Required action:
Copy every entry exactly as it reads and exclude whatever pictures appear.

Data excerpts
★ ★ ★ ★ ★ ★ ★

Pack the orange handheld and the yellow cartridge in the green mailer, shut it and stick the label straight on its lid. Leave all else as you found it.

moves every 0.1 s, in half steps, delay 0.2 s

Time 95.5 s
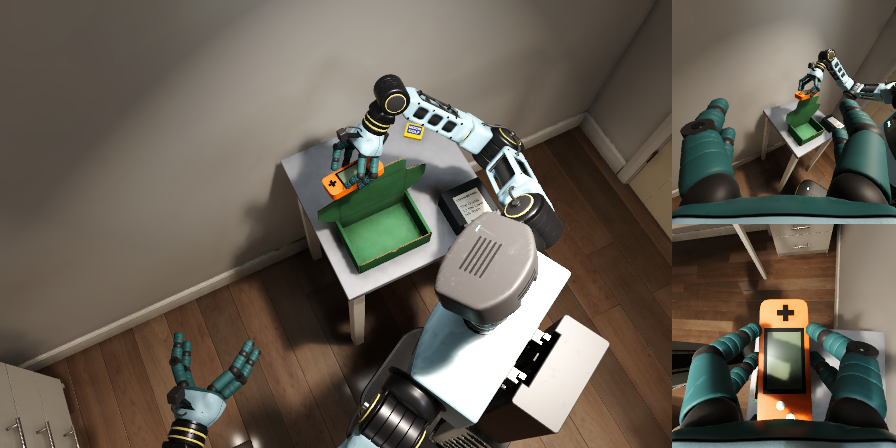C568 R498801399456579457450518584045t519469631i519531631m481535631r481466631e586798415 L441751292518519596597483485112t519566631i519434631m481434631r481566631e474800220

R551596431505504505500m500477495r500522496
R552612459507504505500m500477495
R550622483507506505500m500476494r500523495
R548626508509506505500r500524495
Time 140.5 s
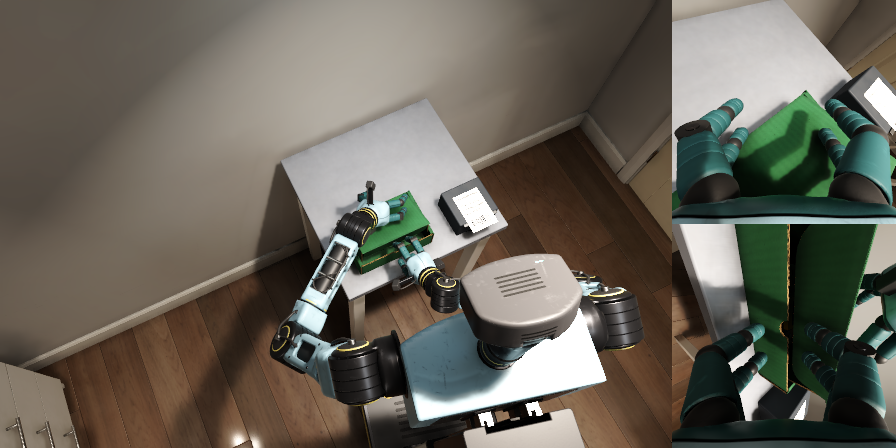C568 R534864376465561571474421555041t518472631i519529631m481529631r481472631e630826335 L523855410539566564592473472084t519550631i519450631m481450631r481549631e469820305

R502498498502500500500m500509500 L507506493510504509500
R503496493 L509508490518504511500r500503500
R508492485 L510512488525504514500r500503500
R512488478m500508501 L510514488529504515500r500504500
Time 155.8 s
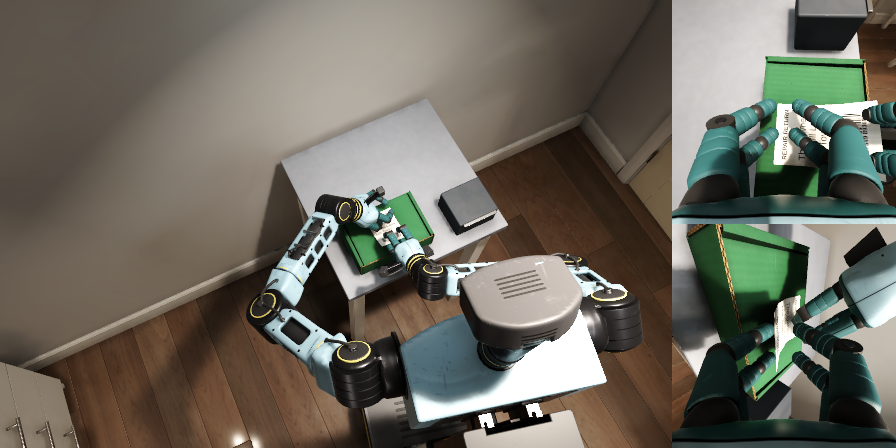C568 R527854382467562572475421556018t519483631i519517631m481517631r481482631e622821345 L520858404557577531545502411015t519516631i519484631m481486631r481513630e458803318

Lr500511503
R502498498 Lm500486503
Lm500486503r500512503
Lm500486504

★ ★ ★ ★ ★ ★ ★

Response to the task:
Pack the orange handheld and the yellow cartridge in the green mailer, shut it and stick the label straight on its lid. Leave all else as you found it.

moves every 0.1 s, in half steps, delay 0.2 s

Time 95.5 s
C568 R498801399456579457450518584045t519469631i519531631m481535631r481466631e586798415 L441751292518519596597483485112t519566631i519434631m481434631r481566631e474800220

R551596431505504505500m500477495r500522496
R552612459507504505500m500477495
R550622483507506505500m500476494r500523495
R548626508509506505500r500524495
Time 140.5 s
C568 R534864376465561571474421555041t518472631i519529631m481529631r481472631e630826335 L523855410539566564592473472084t519550631i519450631m481450631r481549631e469820305

R502498498502500500500m500509500 L507506493510504509500
R503496493 L509508490518504511500r500503500
R508492485 L510512488525504514500r500503500
R512488478m500508501 L510514488529504515500r500504500
Time 155.8 s
C568 R527854382467562572475421556018t519483631i519517631m481517631r481482631e622821345 L520858404557577531545502411015t519516631i519484631m481486631r481513630e458803318

Lr500511503
R502498498 Lm500486503
Lm500486503r500512503
Lm500486504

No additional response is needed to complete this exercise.